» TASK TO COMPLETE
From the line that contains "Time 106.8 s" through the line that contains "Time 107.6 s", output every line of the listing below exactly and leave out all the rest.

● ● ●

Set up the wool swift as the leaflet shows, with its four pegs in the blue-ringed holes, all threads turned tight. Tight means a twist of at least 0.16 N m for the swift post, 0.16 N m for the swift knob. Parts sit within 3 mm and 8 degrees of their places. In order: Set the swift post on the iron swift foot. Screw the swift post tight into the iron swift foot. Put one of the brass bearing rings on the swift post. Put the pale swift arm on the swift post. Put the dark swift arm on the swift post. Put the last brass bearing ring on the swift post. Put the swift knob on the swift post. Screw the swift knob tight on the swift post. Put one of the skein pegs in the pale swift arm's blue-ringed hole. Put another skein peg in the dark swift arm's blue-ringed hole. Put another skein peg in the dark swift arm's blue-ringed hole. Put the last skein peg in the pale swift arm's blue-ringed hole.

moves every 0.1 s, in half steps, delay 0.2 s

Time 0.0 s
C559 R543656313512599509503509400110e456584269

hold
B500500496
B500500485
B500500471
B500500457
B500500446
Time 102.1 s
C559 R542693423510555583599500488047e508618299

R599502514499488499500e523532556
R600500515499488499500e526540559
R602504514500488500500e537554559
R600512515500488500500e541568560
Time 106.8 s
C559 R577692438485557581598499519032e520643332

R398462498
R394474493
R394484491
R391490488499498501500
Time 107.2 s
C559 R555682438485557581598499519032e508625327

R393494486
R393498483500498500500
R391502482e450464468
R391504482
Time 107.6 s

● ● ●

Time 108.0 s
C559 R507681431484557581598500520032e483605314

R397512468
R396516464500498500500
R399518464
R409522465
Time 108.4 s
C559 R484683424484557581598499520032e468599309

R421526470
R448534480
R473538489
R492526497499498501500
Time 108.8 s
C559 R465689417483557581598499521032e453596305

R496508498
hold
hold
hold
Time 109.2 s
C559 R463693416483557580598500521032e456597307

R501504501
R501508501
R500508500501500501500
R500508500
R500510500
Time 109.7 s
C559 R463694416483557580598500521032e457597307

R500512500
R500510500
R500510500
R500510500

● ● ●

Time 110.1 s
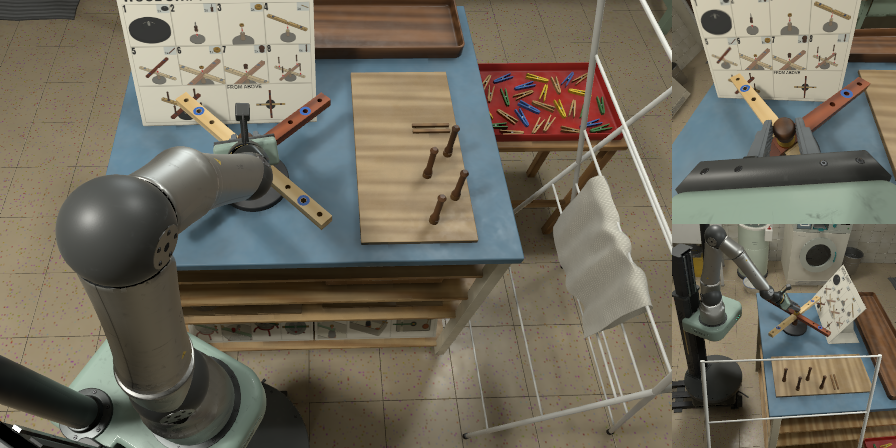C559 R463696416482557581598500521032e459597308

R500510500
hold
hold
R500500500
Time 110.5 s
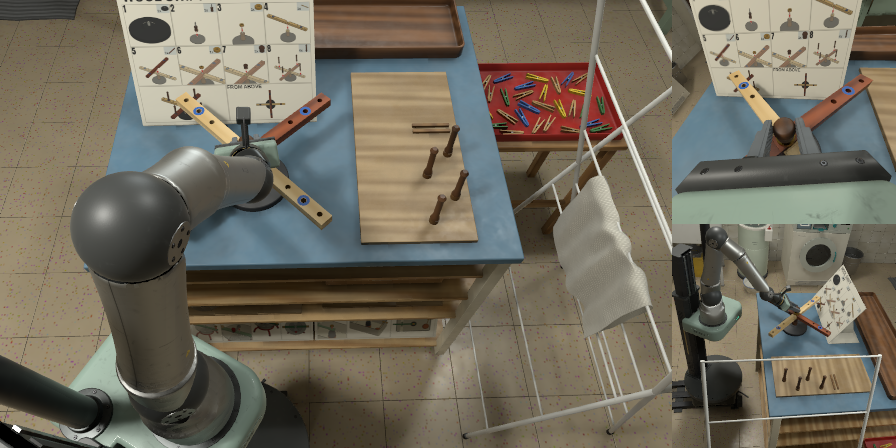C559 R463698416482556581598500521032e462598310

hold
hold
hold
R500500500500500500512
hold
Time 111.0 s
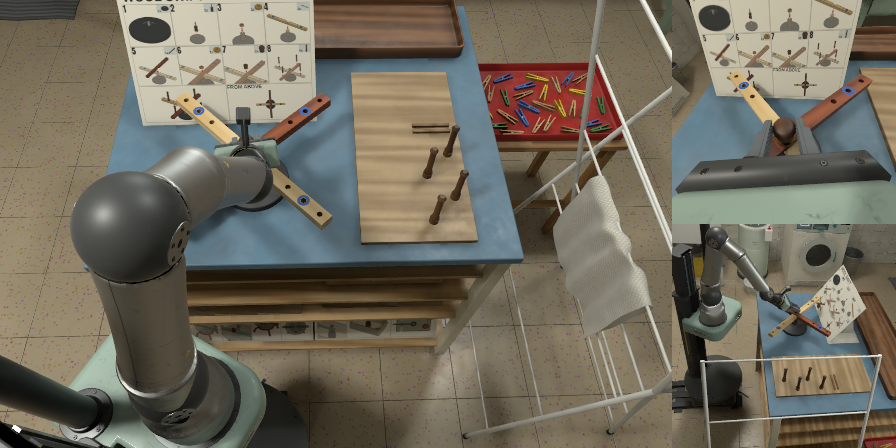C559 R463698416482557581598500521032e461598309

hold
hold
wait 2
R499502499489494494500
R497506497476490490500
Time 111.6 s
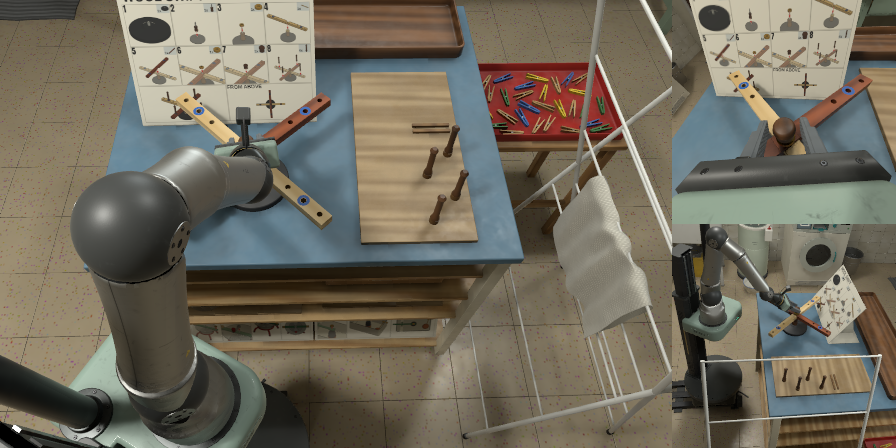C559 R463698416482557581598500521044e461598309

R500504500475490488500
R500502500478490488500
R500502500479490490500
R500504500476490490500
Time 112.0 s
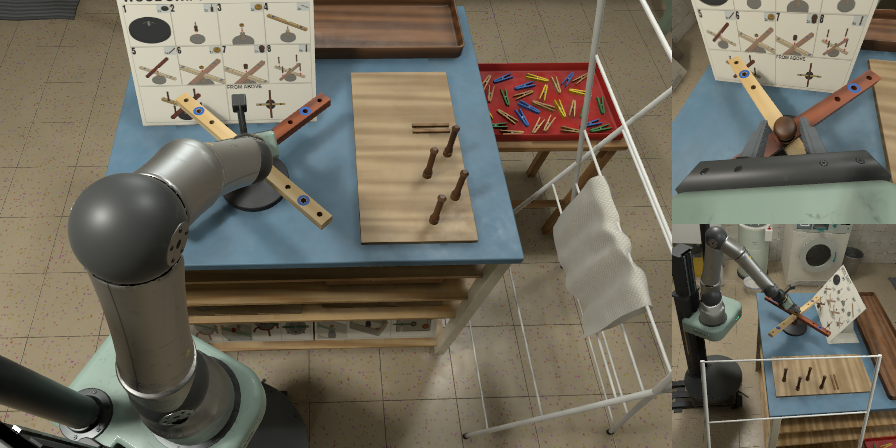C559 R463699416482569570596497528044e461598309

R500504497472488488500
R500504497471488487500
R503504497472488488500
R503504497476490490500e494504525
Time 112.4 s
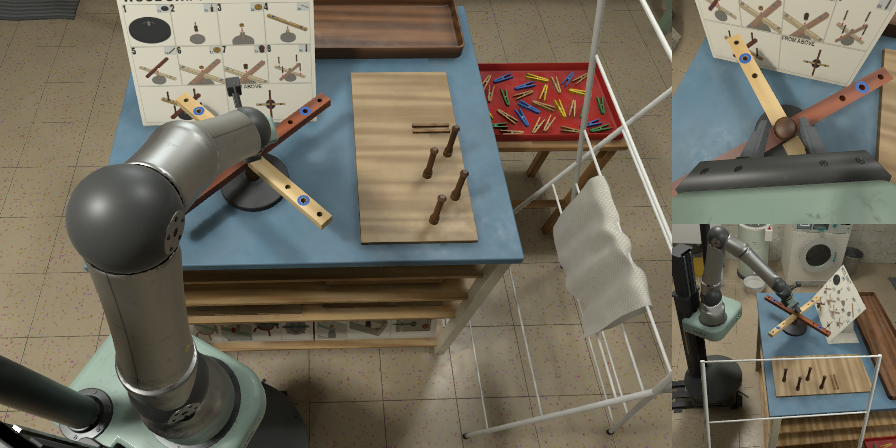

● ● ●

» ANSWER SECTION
Time 106.8 s
C559 R577692438485557581598499519032e520643332

R398462498
R394474493
R394484491
R391490488499498501500
Time 107.2 s
C559 R555682438485557581598499519032e508625327

R393494486
R393498483500498500500
R391502482e450464468
R391504482
Time 107.6 s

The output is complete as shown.